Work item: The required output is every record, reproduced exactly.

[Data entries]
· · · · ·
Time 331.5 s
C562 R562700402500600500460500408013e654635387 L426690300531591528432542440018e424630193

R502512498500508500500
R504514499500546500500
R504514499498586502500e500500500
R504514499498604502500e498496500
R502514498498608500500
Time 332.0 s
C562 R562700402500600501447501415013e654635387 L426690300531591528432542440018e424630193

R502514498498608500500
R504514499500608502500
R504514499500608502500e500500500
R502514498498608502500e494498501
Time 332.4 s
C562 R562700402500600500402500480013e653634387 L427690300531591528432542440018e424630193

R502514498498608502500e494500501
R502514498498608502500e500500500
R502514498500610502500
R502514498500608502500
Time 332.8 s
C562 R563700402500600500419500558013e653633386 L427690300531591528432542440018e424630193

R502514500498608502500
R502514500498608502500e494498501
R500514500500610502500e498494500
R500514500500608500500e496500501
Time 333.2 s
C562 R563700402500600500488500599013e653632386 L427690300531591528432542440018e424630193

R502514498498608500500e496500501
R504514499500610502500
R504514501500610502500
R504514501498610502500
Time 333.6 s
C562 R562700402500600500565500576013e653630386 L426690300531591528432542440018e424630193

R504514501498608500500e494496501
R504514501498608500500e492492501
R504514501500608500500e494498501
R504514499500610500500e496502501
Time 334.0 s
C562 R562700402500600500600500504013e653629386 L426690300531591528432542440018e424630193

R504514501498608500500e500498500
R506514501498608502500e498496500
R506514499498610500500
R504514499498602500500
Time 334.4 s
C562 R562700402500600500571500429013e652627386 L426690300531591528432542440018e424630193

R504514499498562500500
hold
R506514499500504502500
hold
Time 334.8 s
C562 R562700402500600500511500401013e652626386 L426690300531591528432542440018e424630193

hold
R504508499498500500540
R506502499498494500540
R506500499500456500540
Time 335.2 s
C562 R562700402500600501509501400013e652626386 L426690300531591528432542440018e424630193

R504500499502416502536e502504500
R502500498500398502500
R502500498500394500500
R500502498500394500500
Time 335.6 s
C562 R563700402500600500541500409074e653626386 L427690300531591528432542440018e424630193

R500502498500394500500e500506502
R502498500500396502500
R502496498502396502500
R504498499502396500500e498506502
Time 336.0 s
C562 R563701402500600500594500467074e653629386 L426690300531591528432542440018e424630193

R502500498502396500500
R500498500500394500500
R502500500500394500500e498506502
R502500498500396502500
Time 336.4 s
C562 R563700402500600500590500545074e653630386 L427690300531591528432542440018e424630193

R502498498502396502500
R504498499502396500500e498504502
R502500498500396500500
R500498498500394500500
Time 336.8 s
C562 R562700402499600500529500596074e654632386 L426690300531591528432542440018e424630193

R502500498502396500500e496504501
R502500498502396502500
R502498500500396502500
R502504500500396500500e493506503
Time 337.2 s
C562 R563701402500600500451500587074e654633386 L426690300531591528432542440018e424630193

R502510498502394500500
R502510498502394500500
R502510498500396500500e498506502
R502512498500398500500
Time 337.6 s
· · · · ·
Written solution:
Time 331.5 s
C562 R562700402500600500460500408013e654635387 L426690300531591528432542440018e424630193

R502512498500508500500
R504514499500546500500
R504514499498586502500e500500500
R504514499498604502500e498496500
R502514498498608500500
Time 332.0 s
C562 R562700402500600501447501415013e654635387 L426690300531591528432542440018e424630193

R502514498498608500500
R504514499500608502500
R504514499500608502500e500500500
R502514498498608502500e494498501
Time 332.4 s
C562 R562700402500600500402500480013e653634387 L427690300531591528432542440018e424630193

R502514498498608502500e494500501
R502514498498608502500e500500500
R502514498500610502500
R502514498500608502500
Time 332.8 s
C562 R563700402500600500419500558013e653633386 L427690300531591528432542440018e424630193

R502514500498608502500
R502514500498608502500e494498501
R500514500500610502500e498494500
R500514500500608500500e496500501
Time 333.2 s
C562 R563700402500600500488500599013e653632386 L427690300531591528432542440018e424630193

R502514498498608500500e496500501
R504514499500610502500
R504514501500610502500
R504514501498610502500
Time 333.6 s
C562 R562700402500600500565500576013e653630386 L426690300531591528432542440018e424630193

R504514501498608500500e494496501
R504514501498608500500e492492501
R504514501500608500500e494498501
R504514499500610500500e496502501
Time 334.0 s
C562 R562700402500600500600500504013e653629386 L426690300531591528432542440018e424630193

R504514501498608500500e500498500
R506514501498608502500e498496500
R506514499498610500500
R504514499498602500500
Time 334.4 s
C562 R562700402500600500571500429013e652627386 L426690300531591528432542440018e424630193

R504514499498562500500
hold
R506514499500504502500
hold
Time 334.8 s
C562 R562700402500600500511500401013e652626386 L426690300531591528432542440018e424630193

hold
R504508499498500500540
R506502499498494500540
R506500499500456500540
Time 335.2 s
C562 R562700402500600501509501400013e652626386 L426690300531591528432542440018e424630193

R504500499502416502536e502504500
R502500498500398502500
R502500498500394500500
R500502498500394500500
Time 335.6 s
C562 R563700402500600500541500409074e653626386 L427690300531591528432542440018e424630193

R500502498500394500500e500506502
R502498500500396502500
R502496498502396502500
R504498499502396500500e498506502
Time 336.0 s
C562 R563701402500600500594500467074e653629386 L426690300531591528432542440018e424630193

R502500498502396500500
R500498500500394500500
R502500500500394500500e498506502
R502500498500396502500
Time 336.4 s
C562 R563700402500600500590500545074e653630386 L427690300531591528432542440018e424630193

R502498498502396502500
R504498499502396500500e498504502
R502500498500396500500
R500498498500394500500
Time 336.8 s
C562 R562700402499600500529500596074e654632386 L426690300531591528432542440018e424630193

R502500498502396500500e496504501
R502500498502396502500
R502498500500396502500
R502504500500396500500e493506503
Time 337.2 s
C562 R563701402500600500451500587074e654633386 L426690300531591528432542440018e424630193

R502510498502394500500
R502510498502394500500
R502510498500396500500e498506502
R502512498500398500500
Time 337.6 s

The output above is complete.